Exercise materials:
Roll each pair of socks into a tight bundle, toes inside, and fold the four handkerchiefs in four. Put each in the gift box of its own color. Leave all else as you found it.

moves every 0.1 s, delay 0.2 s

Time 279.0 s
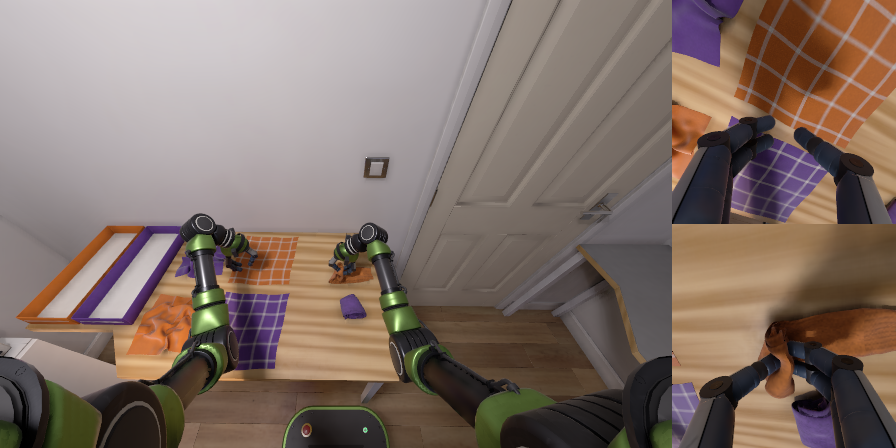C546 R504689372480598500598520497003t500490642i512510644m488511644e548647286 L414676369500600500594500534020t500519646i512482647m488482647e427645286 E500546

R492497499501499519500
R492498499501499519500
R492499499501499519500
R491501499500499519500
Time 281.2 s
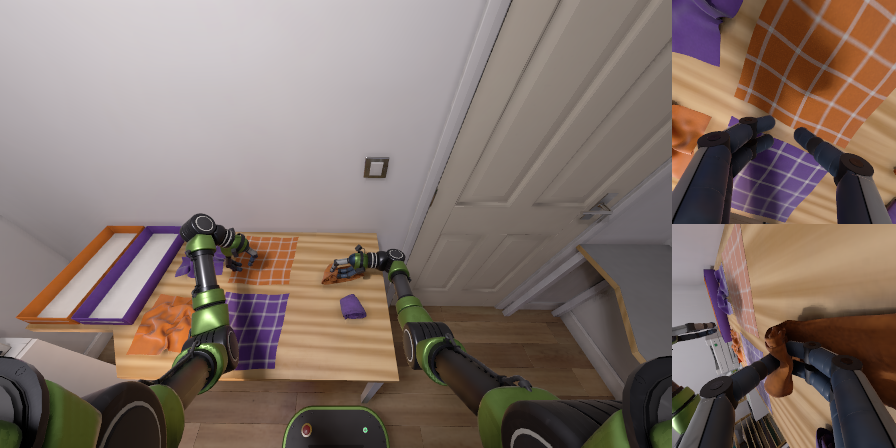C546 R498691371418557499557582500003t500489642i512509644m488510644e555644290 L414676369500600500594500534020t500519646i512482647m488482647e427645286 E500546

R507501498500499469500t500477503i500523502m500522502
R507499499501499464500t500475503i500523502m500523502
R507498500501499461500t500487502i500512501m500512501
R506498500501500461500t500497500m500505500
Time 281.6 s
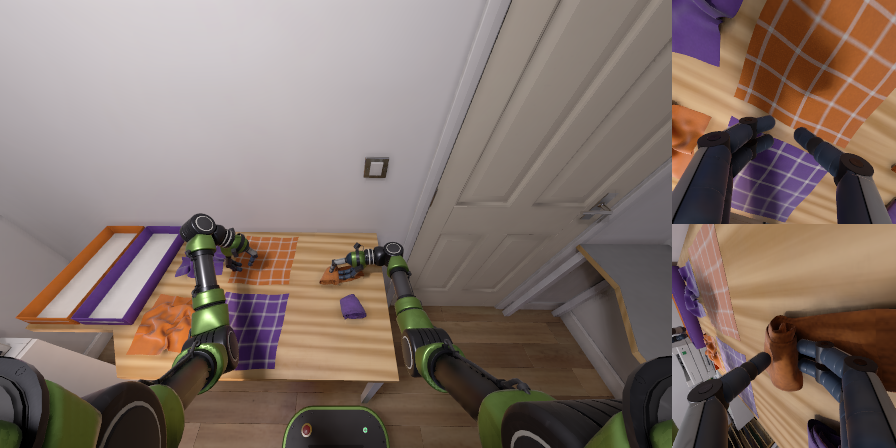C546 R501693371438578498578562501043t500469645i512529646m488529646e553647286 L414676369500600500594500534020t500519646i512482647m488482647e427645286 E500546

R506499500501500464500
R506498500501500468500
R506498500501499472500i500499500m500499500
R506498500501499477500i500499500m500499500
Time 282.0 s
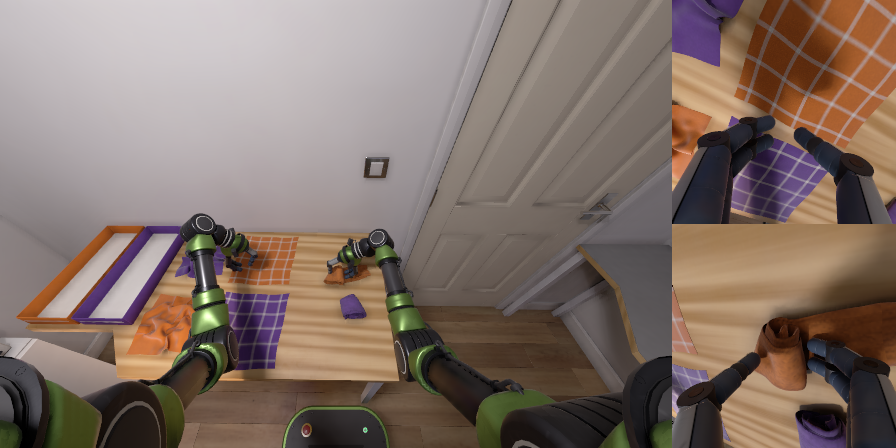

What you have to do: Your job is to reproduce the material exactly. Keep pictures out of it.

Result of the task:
Roll each pair of socks into a tight bundle, toes inside, and fold the four handkerchiefs in four. Put each in the gift box of its own color. Leave all else as you found it.

moves every 0.1 s, delay 0.2 s

Time 279.0 s
C546 R504689372480598500598520497003t500490642i512510644m488511644e548647286 L414676369500600500594500534020t500519646i512482647m488482647e427645286 E500546

R492497499501499519500
R492498499501499519500
R492499499501499519500
R491501499500499519500
Time 281.2 s
C546 R498691371418557499557582500003t500489642i512509644m488510644e555644290 L414676369500600500594500534020t500519646i512482647m488482647e427645286 E500546

R507501498500499469500t500477503i500523502m500522502
R507499499501499464500t500475503i500523502m500523502
R507498500501499461500t500487502i500512501m500512501
R506498500501500461500t500497500m500505500
Time 281.6 s
C546 R501693371438578498578562501043t500469645i512529646m488529646e553647286 L414676369500600500594500534020t500519646i512482647m488482647e427645286 E500546

R506499500501500464500
R506498500501500468500
R506498500501499472500i500499500m500499500
R506498500501499477500i500499500m500499500
Time 282.0 s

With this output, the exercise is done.